ГЛАВА ТРИДЦАТЬ ВТОРАЯ
Руководитель отдела культуры магистрата точно выполнил распоряжение Гильды Фукс. Одного упоминания имени Зандера было достаточно, чтобы господин Горн стал послушным, как овечка. По указанию штурмбанфюрера он не пригласил на чтение пьесы никого из артистов театра. Сам он тоже не решился присутствовать. Гильда, впрочем, на этом и не настаивала. Достаточно того, что там будут Штельмахер, Пичман и Янике.
Для Любы Соколовой время в этот день тянулось нестерпимо медленно. Она позвонила заведующему отделом культуры. Да, да, ровно в восемь у него в кабинете. Сам господин Горн просит его извинить: у него тяжело заболела жена. Он перечислил фамилии трёх известных театральных деятелей, которые будут обязательно. Всё пройдёт чудесно, и фрау капитан может не сомневаться в полном успехе.
Без десяти восемь Люба вошла в кабинет Горна. Возле стола сидел Штельмахер и задумчиво пускал изо рта круглые, ровные колечки дыма. Увидев Любу, он вскочил, засуетился, стал низко кланяться. Любе даже показалось, что он, того и гляди, переломится: долговязый Штельмахер в поклоне сгибался почти до пола.

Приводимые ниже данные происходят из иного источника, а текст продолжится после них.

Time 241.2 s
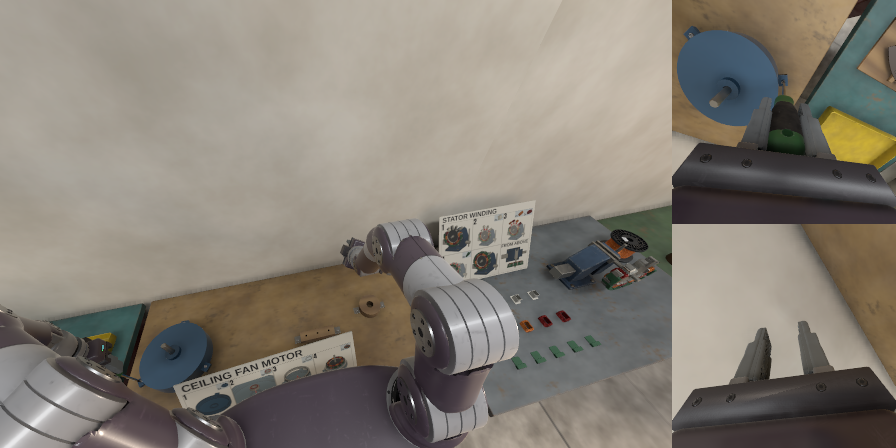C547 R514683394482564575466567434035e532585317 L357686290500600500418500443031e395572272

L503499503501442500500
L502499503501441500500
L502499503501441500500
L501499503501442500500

Потом появились, как всегда вместе, Пичман и Янике. Когда стрелки часов показывали ровно восемь и Штельмахер, решив, что никто уже больше не придёт, предложил начинать, в комнату вошла Эдит Гартман.
Штельмахер осёкся и сразу умолк. Остальные тоже были крайне удивлены, но и виду не показали.

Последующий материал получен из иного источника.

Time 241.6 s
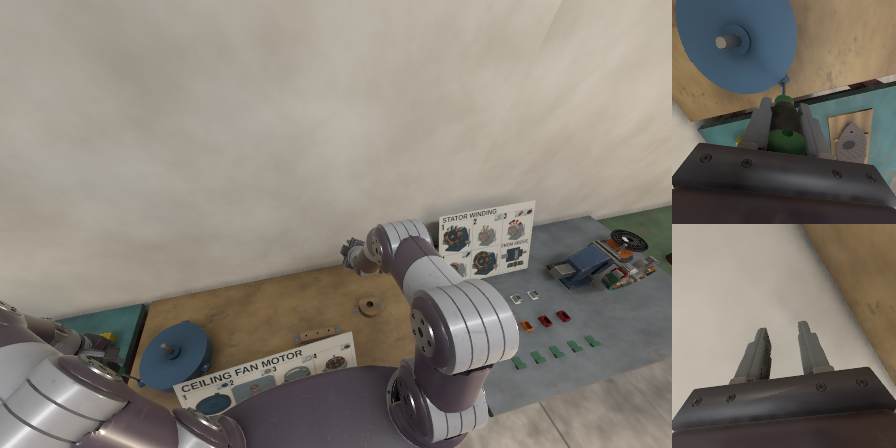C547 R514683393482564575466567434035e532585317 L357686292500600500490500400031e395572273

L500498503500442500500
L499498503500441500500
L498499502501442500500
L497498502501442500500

Эдит чувствовала себя неловко. Она отказалась от стула, услужливо пододвинутого Штельмахером, отошла к окну и, как бы подчёркивая свою обособленность, села на подоконник.
Люба хотела было предложить ей место поближе, но, взглянув на актрису, решила её не беспокоить. По лицу Эдит Гартман было видно, что она глубоко взволнована.

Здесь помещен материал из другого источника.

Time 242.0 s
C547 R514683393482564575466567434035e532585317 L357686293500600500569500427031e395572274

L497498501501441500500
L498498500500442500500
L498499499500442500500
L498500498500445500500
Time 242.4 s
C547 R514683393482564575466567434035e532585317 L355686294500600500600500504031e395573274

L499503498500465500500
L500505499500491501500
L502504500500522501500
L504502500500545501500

Эдит и сама не могла понять, что её так тревожит. Ведь она не брала на себя никаких обязательств. Каждую минуту она могла уйти так же свободно, как и пришла. Но беспокойство Эдит лишь усилилось, когда она оглядела собравшуюся здесь компанию. Эти люди имели весьма малое отношение к театру. Если они берутся ставить советскую пьесу, то это по меньшей мере странная затея.
Люба Соколова устроилась в кресле, в котором днём восседал сам господин Зигфрид Горн, слушатели расселись вокруг стола, и чтение началось.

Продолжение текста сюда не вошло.